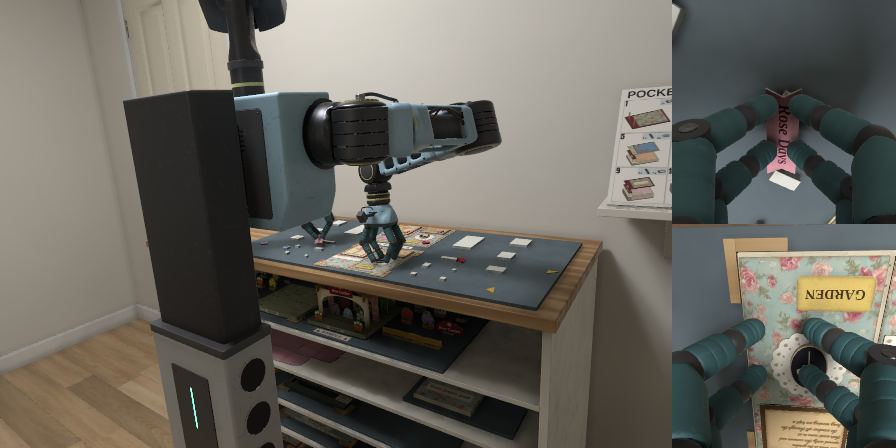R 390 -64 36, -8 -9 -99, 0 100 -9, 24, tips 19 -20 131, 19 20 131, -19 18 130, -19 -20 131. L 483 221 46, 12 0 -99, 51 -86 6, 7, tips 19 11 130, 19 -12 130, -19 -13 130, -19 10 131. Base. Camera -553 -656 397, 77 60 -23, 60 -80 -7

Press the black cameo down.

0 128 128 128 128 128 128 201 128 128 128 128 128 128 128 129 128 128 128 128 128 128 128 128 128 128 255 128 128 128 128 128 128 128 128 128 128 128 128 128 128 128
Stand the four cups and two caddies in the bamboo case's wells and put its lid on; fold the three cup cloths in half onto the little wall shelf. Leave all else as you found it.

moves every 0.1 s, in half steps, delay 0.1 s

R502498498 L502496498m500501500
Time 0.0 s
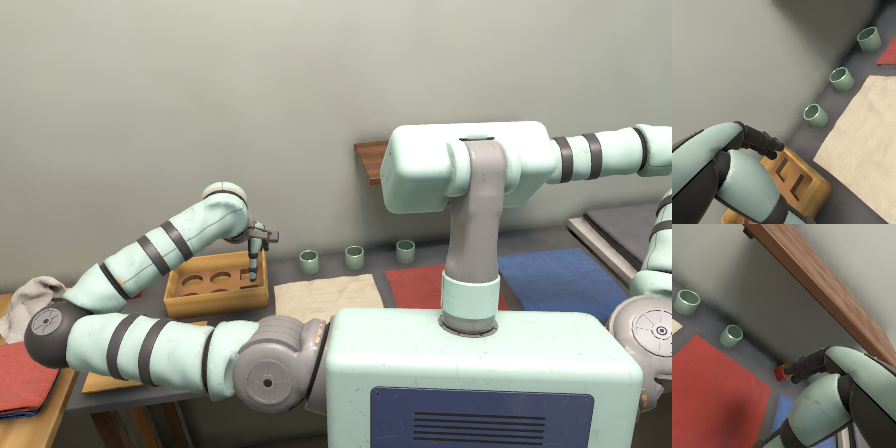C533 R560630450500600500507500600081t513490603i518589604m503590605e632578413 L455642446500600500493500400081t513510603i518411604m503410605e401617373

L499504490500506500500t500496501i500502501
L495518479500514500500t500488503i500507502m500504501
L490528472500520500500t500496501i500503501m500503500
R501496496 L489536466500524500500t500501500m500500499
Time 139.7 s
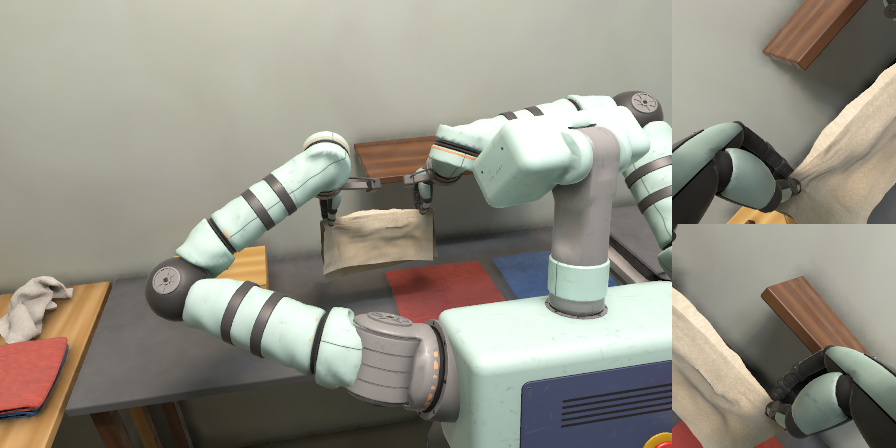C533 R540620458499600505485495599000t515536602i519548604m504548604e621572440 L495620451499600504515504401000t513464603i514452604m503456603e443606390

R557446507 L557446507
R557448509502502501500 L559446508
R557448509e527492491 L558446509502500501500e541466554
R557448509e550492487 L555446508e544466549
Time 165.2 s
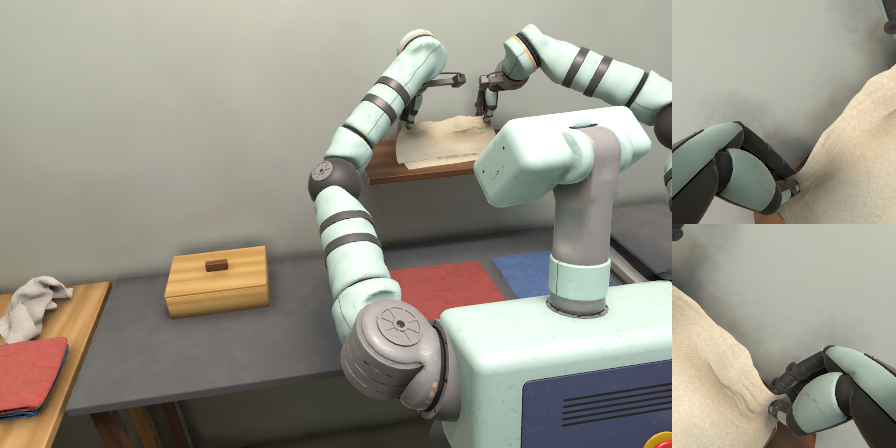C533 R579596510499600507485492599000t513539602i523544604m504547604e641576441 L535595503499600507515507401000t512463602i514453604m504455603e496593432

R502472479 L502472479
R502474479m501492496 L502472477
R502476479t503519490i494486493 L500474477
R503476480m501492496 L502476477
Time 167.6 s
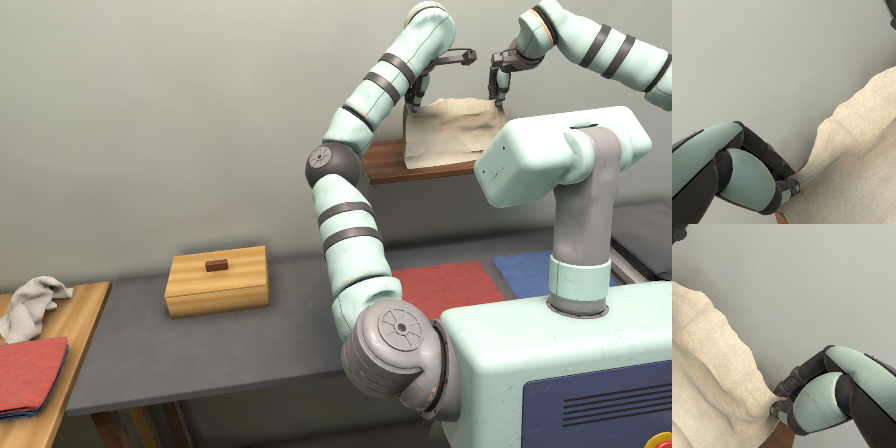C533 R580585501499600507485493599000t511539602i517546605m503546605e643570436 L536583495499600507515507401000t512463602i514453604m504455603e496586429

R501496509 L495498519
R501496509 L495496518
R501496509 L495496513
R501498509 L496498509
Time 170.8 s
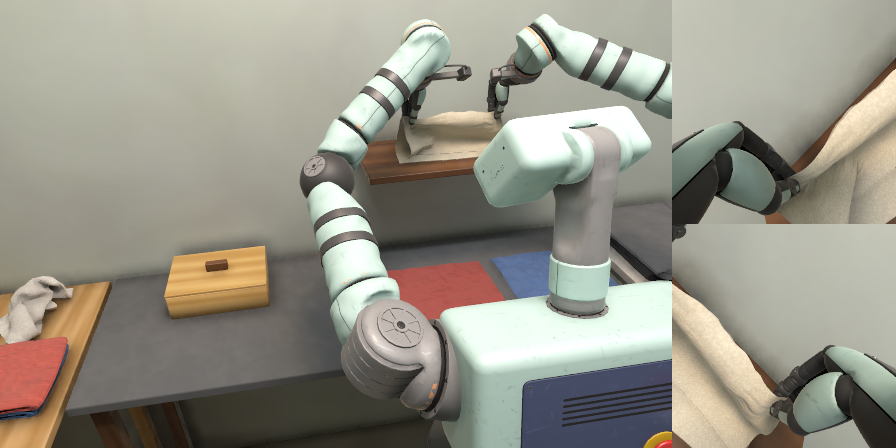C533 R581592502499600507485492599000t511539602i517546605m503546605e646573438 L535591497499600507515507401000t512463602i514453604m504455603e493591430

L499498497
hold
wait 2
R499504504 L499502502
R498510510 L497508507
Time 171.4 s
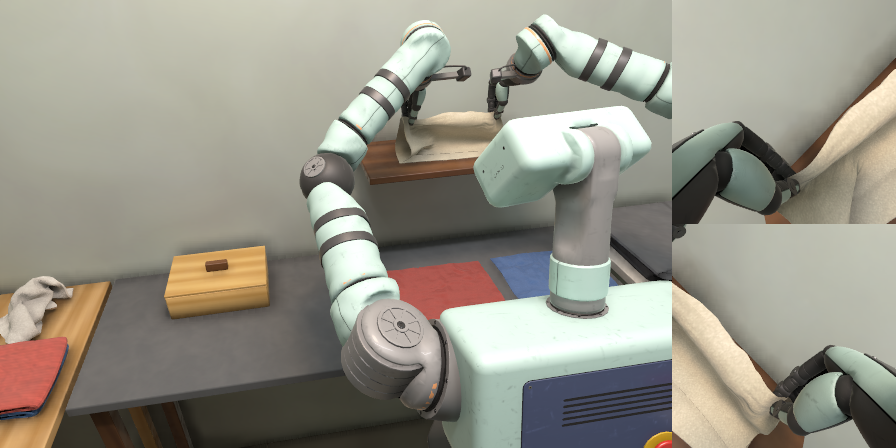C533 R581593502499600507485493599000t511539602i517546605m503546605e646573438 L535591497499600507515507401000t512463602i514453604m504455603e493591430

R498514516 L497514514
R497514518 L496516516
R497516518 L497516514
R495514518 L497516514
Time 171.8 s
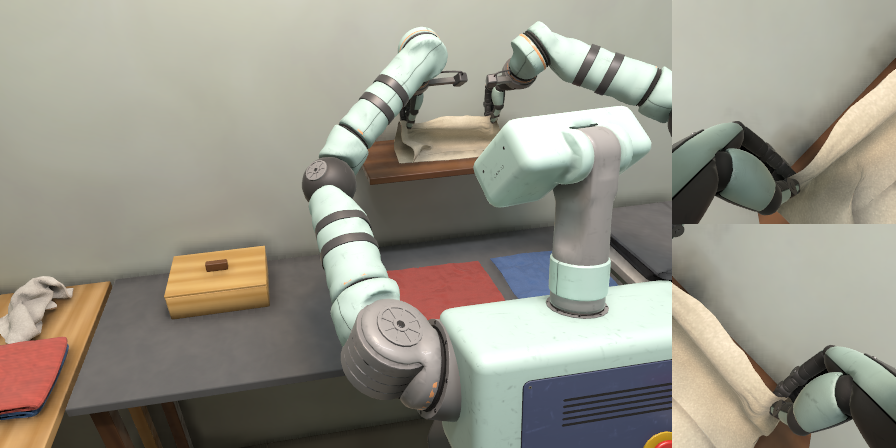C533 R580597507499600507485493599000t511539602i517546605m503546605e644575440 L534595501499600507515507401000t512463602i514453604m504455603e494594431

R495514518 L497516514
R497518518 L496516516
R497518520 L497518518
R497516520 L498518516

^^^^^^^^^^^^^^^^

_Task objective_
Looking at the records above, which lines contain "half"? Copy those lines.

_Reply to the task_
Stand the four cups and two caddies in the bamboo case's wells and put its lid on; fold the three cup cloths in half onto the little wall shelf. Leave all else as you found it.
moves every 0.1 s, in half steps, delay 0.1 s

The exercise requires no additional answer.